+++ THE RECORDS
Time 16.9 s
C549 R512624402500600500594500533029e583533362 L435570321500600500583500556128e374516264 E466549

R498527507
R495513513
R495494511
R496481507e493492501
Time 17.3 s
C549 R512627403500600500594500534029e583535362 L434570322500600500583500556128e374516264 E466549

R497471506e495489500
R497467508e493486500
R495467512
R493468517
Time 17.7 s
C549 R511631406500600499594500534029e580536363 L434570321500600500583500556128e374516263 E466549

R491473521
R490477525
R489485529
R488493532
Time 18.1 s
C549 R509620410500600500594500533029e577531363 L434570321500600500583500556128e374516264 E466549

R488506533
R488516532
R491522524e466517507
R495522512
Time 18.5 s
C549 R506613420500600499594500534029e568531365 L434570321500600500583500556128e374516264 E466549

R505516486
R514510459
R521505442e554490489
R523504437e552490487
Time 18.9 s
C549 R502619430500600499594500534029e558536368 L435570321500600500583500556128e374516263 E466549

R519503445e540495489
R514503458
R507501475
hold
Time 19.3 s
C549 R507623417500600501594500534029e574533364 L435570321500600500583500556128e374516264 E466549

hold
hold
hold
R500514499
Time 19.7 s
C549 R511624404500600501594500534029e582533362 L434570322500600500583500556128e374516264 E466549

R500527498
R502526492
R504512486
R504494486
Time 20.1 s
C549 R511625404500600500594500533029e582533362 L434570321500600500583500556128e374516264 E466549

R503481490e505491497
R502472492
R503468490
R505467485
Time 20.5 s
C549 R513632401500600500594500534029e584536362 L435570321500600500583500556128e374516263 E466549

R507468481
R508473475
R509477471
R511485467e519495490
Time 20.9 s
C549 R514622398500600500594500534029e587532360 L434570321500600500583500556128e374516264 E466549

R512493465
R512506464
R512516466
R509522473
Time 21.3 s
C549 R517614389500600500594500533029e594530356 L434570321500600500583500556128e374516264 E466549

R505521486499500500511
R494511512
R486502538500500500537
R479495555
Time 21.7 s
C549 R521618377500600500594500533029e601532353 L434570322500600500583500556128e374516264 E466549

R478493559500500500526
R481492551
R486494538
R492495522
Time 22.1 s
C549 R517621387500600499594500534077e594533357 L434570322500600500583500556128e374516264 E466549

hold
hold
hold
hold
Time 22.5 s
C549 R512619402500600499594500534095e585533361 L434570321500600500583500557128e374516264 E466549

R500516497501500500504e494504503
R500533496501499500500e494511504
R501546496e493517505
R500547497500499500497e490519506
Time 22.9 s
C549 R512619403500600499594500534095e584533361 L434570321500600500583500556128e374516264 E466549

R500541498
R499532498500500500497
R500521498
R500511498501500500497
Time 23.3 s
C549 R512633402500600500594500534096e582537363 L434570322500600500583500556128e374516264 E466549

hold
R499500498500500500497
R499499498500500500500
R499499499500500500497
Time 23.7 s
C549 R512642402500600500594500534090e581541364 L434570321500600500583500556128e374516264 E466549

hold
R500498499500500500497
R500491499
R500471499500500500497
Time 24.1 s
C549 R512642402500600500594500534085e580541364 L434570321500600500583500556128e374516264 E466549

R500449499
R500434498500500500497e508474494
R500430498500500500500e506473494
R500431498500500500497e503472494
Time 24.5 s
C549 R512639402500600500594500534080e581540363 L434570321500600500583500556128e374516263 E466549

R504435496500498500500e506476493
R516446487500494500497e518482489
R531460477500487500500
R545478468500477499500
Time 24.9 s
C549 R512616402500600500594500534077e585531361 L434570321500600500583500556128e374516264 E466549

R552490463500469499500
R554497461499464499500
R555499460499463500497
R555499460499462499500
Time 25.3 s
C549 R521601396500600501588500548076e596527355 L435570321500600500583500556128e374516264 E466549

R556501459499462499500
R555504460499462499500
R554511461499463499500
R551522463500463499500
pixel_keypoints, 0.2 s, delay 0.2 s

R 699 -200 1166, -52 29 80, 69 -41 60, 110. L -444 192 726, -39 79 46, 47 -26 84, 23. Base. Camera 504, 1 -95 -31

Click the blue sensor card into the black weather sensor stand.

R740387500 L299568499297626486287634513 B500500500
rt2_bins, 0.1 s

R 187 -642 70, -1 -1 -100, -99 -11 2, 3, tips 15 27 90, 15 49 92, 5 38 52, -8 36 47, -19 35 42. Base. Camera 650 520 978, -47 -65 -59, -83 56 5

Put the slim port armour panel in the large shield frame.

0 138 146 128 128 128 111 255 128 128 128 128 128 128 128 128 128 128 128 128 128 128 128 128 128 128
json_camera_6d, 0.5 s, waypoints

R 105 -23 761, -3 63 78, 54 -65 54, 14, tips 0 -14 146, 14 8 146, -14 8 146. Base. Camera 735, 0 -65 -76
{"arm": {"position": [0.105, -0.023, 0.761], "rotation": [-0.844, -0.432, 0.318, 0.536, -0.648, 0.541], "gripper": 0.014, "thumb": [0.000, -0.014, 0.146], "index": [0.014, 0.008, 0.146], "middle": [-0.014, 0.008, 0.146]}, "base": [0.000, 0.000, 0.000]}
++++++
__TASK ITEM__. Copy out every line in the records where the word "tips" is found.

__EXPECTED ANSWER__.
R 187 -642 70, -1 -1 -100, -99 -11 2, 3, tips 15 27 90, 15 49 92, 5 38 52, -8 36 47, -19 35 42. Base. Camera 650 520 978, -47 -65 -59, -83 56 5
R 105 -23 761, -3 63 78, 54 -65 54, 14, tips 0 -14 146, 14 8 146, -14 8 146. Base. Camera 735, 0 -65 -76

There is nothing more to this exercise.